この師の私訳を我々がふだんごミサで使っている使徒信条と比較してみよう。

天地の創造主、全能の父である神を信じます。
父のひとり子、わたしたちの主 イエス・キリストを信じます。
主は聖霊によってやどり、おとめマリアから生まれ、
ポンティオ・ピラトのもとで苦しみを受け、
十字架につけられて死に、葬られ、陰府(よみ)に下り、
三日目に死者のうちから復活し、
天に昇って、全能の父である神の右の座に着き、
生者(せいしゃ)と死者を裁くために来られます。
聖霊を信じ、聖なる普遍の教会、聖徒の交わり、
罪のゆるし、からだの復活、永遠のいのちを信じます。アーメン (2004年認可)

こちらは口語調で唱えやすいとも言えよう。

 私たちがむかし暗唱していた使徒信条は少し違う。

われは天地の創造主、全能の父なる主を信じ、
またそのおん独り子、われらの主イエズス・キリスト、
すなわち、聖霊によりて宿り、童貞マリアより生まれ、
ポンシオ・ピラトの管下にて苦しみを受け、
十字架につけられ、死して葬られ、
古聖所にくだりて、三日目に死者のうちよりよみがえり、
天にのぼりて全能の父なる天主の右に坐し、
かしこより生ける人と死せる人とをさばかんために
来たりたもう主を信じたてまつる。
われは聖霊、聖なる公教会、諸聖人の通功、つみのゆるし、肉身のよみがえり、
終わりなきいのちを信じたてまつる。(『祈りの手引き』1971)

 現在のものとは言葉というか単語(訳語)が異なるものがある。イエズス、天主、童貞、管下、古聖所、公教会、通功、肉身などだ。イエズスからイエスへの変化はよく知られているが、そのほかも結構変化していて自分でも驚く。第二バチカン公会議以前は、「聖なる公教会」は「聖公会」と唱えていた(岩下壮一『カトリックの信仰』1949 53頁)。いまは聖公会といったら アングリカン・チャーチ のことしか思い浮かばない。
ついでに英訳をみてみよう。英語では Apostles' Creed と呼ばれるようだ。

I believe in God, the Father almighty, Creator of heaven and earth.
And in Jesus Christ, His only Son, our Lord, Who was conceived by the power of the Holy Spirit and born of the Virgin Mary, suffered under Pontius Pilate, was crucified, died, and was buried; He descended in hell; on the third day He rose again from the dead; He ascended into heaven and is seated at the right hand of God, the Father almighty; from there He will come to judge the living and the dead.
I believe in the Holy Spirit, the holy catholic Church, the communion of saints, the forgiveness of sins, the resurrection of the body, and the life everlasting. Amen.

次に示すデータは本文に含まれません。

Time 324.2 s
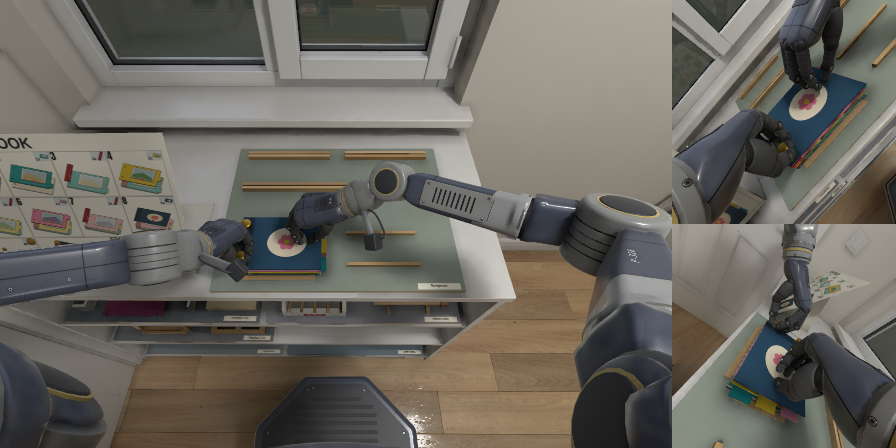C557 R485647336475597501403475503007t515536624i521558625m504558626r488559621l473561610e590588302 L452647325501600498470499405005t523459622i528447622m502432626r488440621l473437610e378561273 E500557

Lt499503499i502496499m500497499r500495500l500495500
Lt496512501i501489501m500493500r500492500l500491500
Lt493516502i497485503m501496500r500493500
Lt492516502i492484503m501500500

すぐに気づくのは、catholic Church が「普遍の教会」と訳されていることだ。当然と言えば当然だが、プロテスタントで納得しない人も多いらしく、「公同の」という訳をとる教会・教派もあるようだ。

では、さっそく本文に入ってみよう。


とはいっても、著者は本書を、2012・10・11~2013・11・24に開催された「信仰年」を契機に上梓したと言っているので、この信仰年が何だったか少し思い起こしてみよう(第1講 キリスト者の心構えと生き方ー信仰年によせて)。この行事は当時の教皇ベネディクト16世が発布した自発教令『信仰の門』の呼びかけに基づいていた。同時に、2012年10月11日は、①第二バチカン公会議開催50周年で、かつ、②『カトリック教会のカテキズム』発布のの20周年、だったからだという(注2)。
 最初の信仰年はパウロ6世によって1967~68に開催されたという。第二バチカン公会議直後であり、しかも米ソ冷戦のさなかであり、混乱の中で終わってしまったようだ。ですから今回の信仰年の意義はとりわけ大きいというのが著者の考えのようだ。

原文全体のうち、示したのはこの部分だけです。